The Act was sponsored and drafted by John Jervis and was one of the so-called Jervis Acts of 1848.

Contents

Background

Prior to the Act, Justices of the Peace (magistrates) were hampered in their functions by the risk of prosecution or civil action for decisions they had taken in the execution of their official functions. An individual disgruntled at a decision could mount a de facto challenge by bringing a civil claim against a Justice and even achieve a rehearing of his case.[1] Claims against Justices for damages, through writs of certiorari, for exceeding their jurisdiction were particularly common.
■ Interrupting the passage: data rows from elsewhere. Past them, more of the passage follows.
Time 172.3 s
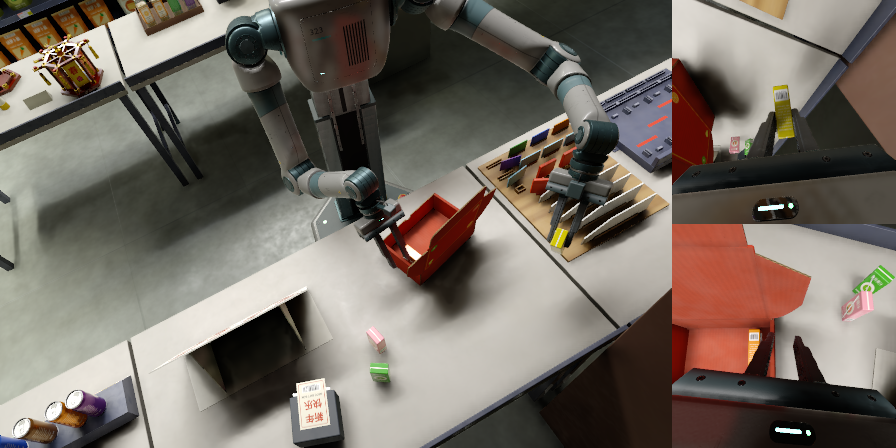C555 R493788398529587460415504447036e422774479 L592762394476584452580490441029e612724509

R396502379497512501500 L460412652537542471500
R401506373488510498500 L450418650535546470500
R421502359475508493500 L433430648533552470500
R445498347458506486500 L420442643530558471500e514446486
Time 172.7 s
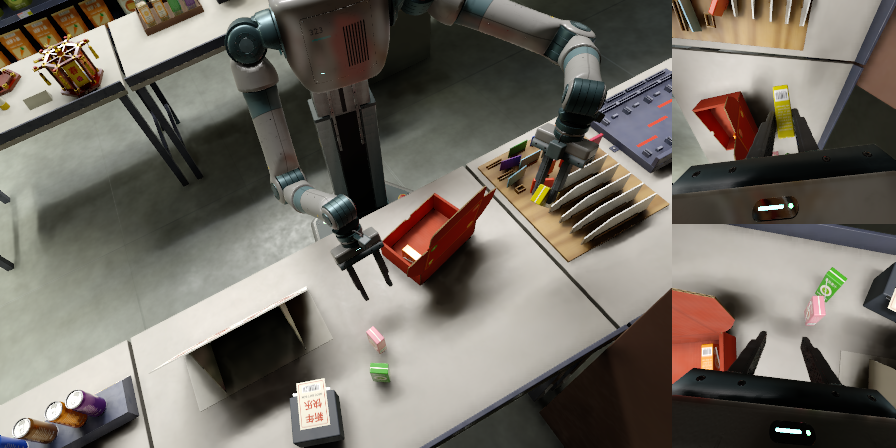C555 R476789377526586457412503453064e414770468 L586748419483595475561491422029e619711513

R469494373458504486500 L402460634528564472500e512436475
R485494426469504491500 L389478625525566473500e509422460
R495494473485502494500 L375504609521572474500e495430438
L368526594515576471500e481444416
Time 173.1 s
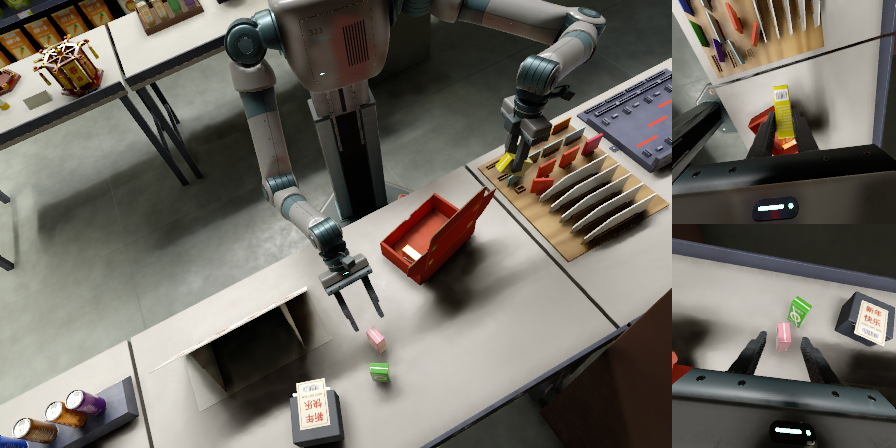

The courts did, however, take any opportunity to interpret the law narrowly so as to exclude the challenges, as for example in the Bumboat case,[2] [3] and Sheridan has doubted whether there was really an extensive problem.[4]

Sir John Jervis was Attorney General and shared the widespread view that the law as to Justices was archaic and in need in reform. Further, Justices were becoming increasingly important with the rise of criminal legislation. The Act was one of the three Jervis Acts, the other two being the Summary Jurisdiction Act 1848 and Indictable Offences Act 1848.[5]

The Act

The long title of the Act was:

An Act to protect Justices of the Peace from Vexatious Actions for Acts done by them in Execution of their Office.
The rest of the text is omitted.